I've had two babies so far (currently pregnant with #3) and because of our routine and some other helpful parenting tools, I've always been able to fit in time for myself to unwind and recharge.
Without it, I'm not a great mother.
Whether that makes me a lesser woman, I don't really care. The point is, I know my weaknesses and when I need a break.
So, how do I fit that time in for me?
You can read all about my routine in this post --> How To Have A Balanced + Productive Routine As A SAHM
I wrote that post a little while ago and things have changed because now I'm more of a work-at-home mom. Which, in truth has made it even more important to have a solid routine for every day.
What I'm essentially trying to convey is that there will always be something that seems more urgent or important than you going to have a quick shower.
Life is like that.
So, you need to be intentional and proactive about fitting in time for yourself.
You can do this by sitting down and drawing up a basic daily routine. It doesn't have to be set in stone or super rigid, but it'll give you an idea of when you can fit in time for yourself.
My two big pockets of time are 9-10:15 am and 1-3 pm.
I use the first chunk of time to get ready for the day and whatever else I feel like doing.
The second period of time I generally use for relaxing, but sometimes (like today) I write for my blog.
I will admit that a large part of what makes self-care possible for me is that my kids have a solid routine where they play and rest at certain predictable times of the day.
If you're wondering how we went about implementing that, you can read all about it in this post --> How To Start Babywise From Day One
4) Get Help
Utilizing the support that they have around them is often something that moms fail to do.
I know because I've been there.
However, over the years I've learnt to get better at asking for help when I need it.
Often people either can't see our need, or they feel like they would be overstepping by offering assistance. Therefore, I encourage you to just be honest and ask for help.
There's this attitude out there that because dads are often at work all day that they should be allowed to just switch off when they get home.
I respectfully disagree.
Whether you are a work-at-home mom or a stay-at-home mom you are in fact working...all. day. long.
Your spouse is a parent too and therefore when you're both home I feel as though teamwork is the best way to tackle things.
Once the kids are in bed for the night that's when we both get to properly relax.
Don't be afraid to delegate duties with your spouse if it can be done. You are no less of a mother for doing so.
If you're a new mom then you might find this post particularly helpful --> 5 Steps To Surviving The Newborn Phase
It can also be challenging to get out of the house when you have small kids. The effort of having to get them ready and then get them in and out of their car seats is enough to put me off most days.
So, when your spouse is around, ask for some time to get out on your own. Even if it's just for an hour.
5) Do a Little Bit Everyday
Often self-care is seen as getting a manicure or massage. You picture a girls weekend or some kind of vacation.

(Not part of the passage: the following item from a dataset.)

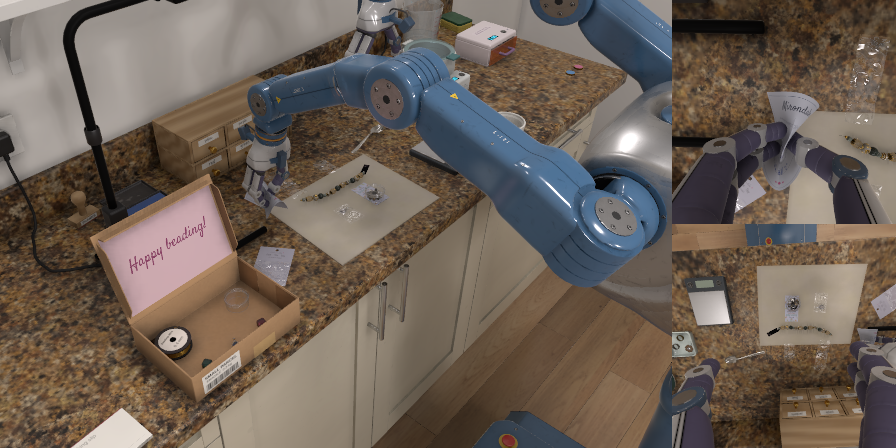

While all of those are great ways to treat yourself, they're often organised as a result of already being burnt out.
For self-care to be truly effective it needs to be implemented in small ways every single day.
Like I said before, it should be as much a part of your routine as it is to feed your kids (and you know that's like all. the. time.).
If you can make time for yourself on a daily basis, you'll be less likely to reach that point of being utterly burnt out.
For more practical tips on self-care read this post --> 6 Simple Self-Care Ideas For Busy Moms
And this one for how to take care of yourself when life is crazy --> How To Re-Fuel Mid-Air
I recognise that this post might make you feel even more pressure than you already do.
Another thing on your plate.
Mama, this isn't just another thing to tick off. It is a hugely important part of becoming the mother and woman that you need to be.
It can be the difference between existing and truly being fulfilled and it is not something that other people are responsible for.
I urge you, take ownership and take action! You so deserve it!